Will we face inflation; will we face deflation? What is going to be the result of the monetary printing press running full speed on and on?

We can find experts in both the deflationary and inflationary camps. Upon reading, they can both “sound” right. Personally, I think we are in uncharted territory.

Demand for gold and silver has been falling for the last few years.  After reaching highs of above $1900/oz and almost $50/0z, respectively during 2011, gold and silver futures recently traded as low as less than 1150/oz for gold and below $15/oz on silver.
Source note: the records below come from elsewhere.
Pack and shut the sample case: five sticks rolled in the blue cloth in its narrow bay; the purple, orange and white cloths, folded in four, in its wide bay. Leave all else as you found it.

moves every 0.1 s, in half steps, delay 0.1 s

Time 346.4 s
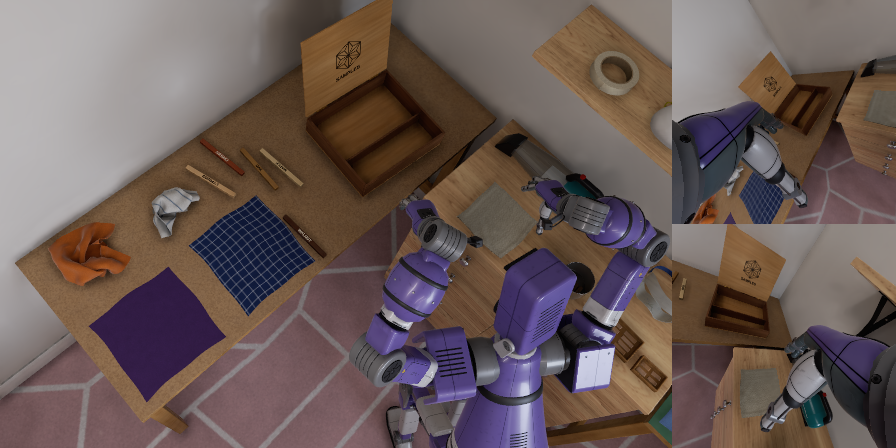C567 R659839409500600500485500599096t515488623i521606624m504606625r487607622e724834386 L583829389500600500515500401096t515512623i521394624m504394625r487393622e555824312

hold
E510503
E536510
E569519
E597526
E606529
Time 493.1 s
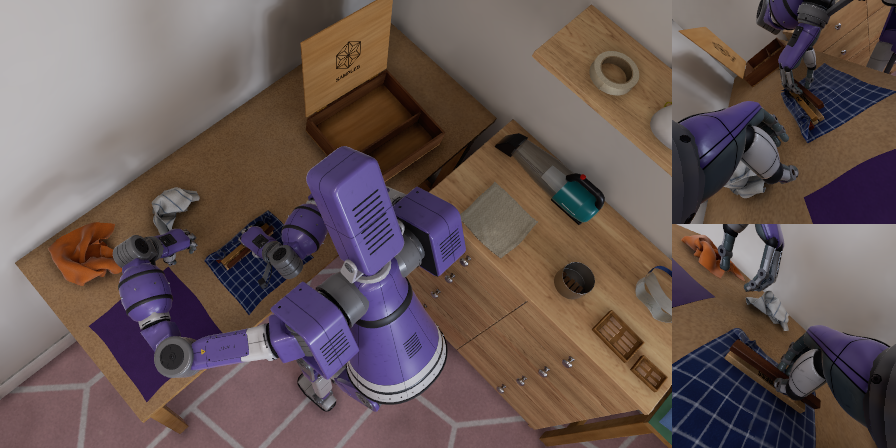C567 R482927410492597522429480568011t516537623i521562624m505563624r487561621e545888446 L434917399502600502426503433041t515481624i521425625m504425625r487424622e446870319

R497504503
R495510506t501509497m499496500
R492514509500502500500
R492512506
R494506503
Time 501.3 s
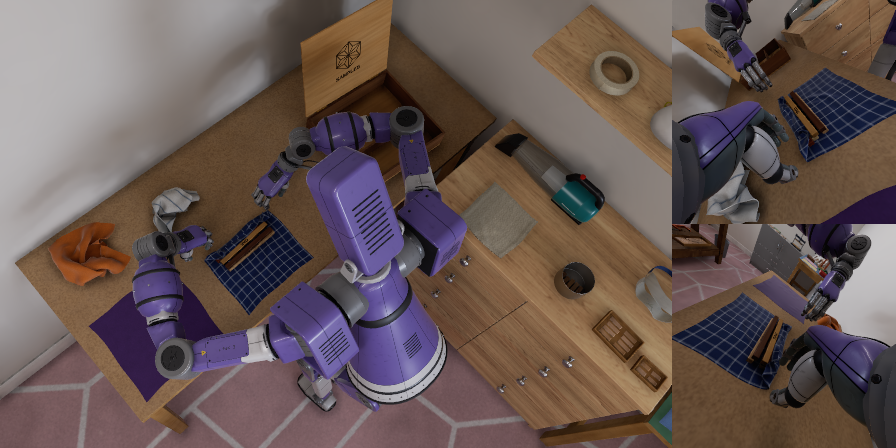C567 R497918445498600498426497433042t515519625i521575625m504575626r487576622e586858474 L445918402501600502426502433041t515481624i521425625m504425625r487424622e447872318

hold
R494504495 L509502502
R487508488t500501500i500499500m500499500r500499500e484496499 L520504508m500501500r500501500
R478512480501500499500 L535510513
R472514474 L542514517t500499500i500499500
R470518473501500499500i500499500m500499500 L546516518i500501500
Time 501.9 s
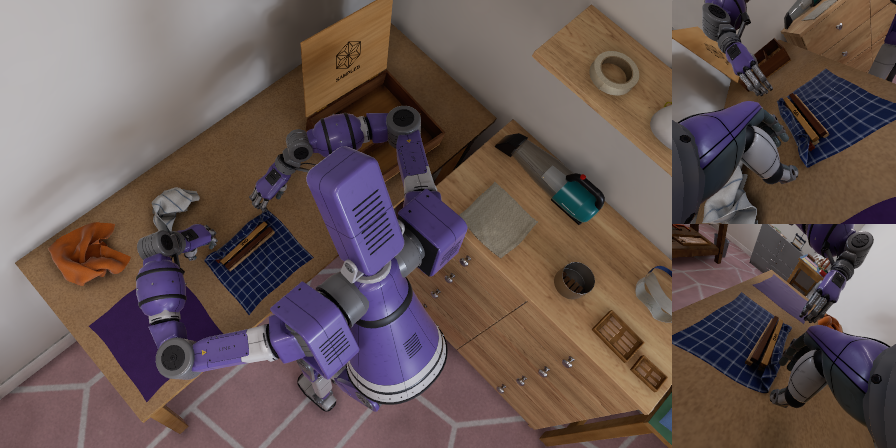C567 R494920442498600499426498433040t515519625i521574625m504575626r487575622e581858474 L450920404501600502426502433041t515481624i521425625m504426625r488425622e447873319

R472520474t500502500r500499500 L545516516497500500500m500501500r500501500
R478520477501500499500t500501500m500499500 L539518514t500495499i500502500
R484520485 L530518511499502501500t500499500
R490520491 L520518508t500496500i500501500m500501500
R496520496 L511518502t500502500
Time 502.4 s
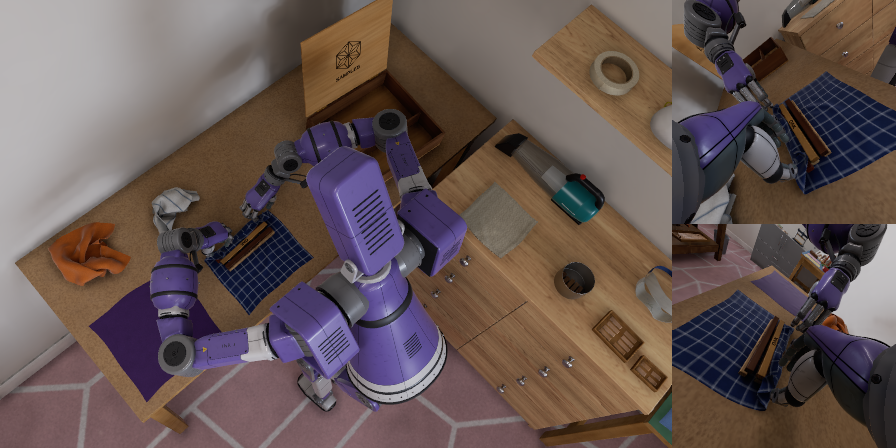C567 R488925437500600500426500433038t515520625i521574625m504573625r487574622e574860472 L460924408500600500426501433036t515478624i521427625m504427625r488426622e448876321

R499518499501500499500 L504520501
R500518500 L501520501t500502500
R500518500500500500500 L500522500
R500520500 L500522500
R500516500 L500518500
Both metals have rebounded minimally to date.

Demand for crude oil saw oil priced at over $100/bl as recent as late summer of this year but today, as I write this post, it is well below $60/bl.

The precipitous fall in precious metals started before the outright collapse in oil. The oil and gas sector companies, and gold and silver miners have witnessed stock price collapses the likes of which most of us have never seen. Drilling companies in oil and gas are being decimated, stock-price-wise, as I write.

Many of these commodity companies are seeing their stocks trade at well, well, below their tangible equity per share. Are they buys, though?

A couple of things to consider from the risk analysis side  if you are looking at such companies include:

-commodity companies very likely have less ability to differentiate themselves from each other than non-commodity companies, but are largely dictated by commodity prices; that is, while comparative company performance is useful, company managers can do very little about the commodity price constraints beyond using hedging contracts.

-most commodity company assets are of a “fixed asset” composition (i.e. property, plant and equipment). These assets are illiquid (for example, a drilling company’s drilling rigs) and the monetary value of the rigs can be greatly impacted by the underlying commodity price.  (note, the discussion in my book, “Choose Stocks Wisely,” about my episodes with dry-bulk shippers in the latter part of Chapter 8).

Surely, the demand for oil and gold is not going to zero. However, there could very well be some serious consolidation among the ranks of energy companies and miners. Further, the companies with the most vulnerable balance sheets will be the first to go bankrupt, which is always the case, even if we are talking about the whole realm of stock market companies.

When demand rebounds, the strongest of these commodity companies will surely benefit. Stock prices of these sector-related companies are very, very low relative to where stock prices have been even recently. How low can they go? Whoever can answer that one can tell us where the commodity prices will bottom.

I know this; if I’m personally looking to buy any stocks in this arena, I’m definitely shopping for companies with strong liquidity and lesser debt relative to peers, giving me confidence in the ability to weather the storm and come out the other side smelling like a rose when the demand returns.